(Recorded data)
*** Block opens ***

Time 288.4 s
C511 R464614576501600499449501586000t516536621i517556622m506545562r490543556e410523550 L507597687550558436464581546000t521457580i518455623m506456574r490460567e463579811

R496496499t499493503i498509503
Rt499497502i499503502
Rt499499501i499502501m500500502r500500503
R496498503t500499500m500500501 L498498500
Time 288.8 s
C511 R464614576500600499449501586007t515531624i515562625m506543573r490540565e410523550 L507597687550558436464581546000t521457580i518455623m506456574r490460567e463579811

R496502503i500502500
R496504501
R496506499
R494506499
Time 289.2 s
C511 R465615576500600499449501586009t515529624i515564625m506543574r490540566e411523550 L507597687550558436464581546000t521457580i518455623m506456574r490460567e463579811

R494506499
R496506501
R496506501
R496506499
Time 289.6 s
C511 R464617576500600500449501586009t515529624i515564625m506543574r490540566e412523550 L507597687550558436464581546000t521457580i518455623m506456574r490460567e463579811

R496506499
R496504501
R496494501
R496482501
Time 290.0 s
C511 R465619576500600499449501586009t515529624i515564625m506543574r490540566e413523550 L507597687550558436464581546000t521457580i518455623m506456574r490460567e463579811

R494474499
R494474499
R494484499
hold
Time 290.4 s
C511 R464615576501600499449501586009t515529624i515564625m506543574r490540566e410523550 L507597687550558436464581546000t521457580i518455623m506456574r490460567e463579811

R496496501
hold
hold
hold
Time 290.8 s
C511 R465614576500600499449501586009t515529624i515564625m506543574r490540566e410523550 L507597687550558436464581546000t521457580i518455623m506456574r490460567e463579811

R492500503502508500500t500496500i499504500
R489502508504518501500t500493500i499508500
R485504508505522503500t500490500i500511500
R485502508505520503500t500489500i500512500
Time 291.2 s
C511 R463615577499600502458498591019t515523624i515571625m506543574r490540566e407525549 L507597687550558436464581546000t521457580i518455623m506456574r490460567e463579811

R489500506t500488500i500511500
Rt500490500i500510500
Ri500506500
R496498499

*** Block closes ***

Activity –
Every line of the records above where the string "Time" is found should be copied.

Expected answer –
Time 288.4 s
Time 288.8 s
Time 289.2 s
Time 289.6 s
Time 290.0 s
Time 290.4 s
Time 290.8 s
Time 291.2 s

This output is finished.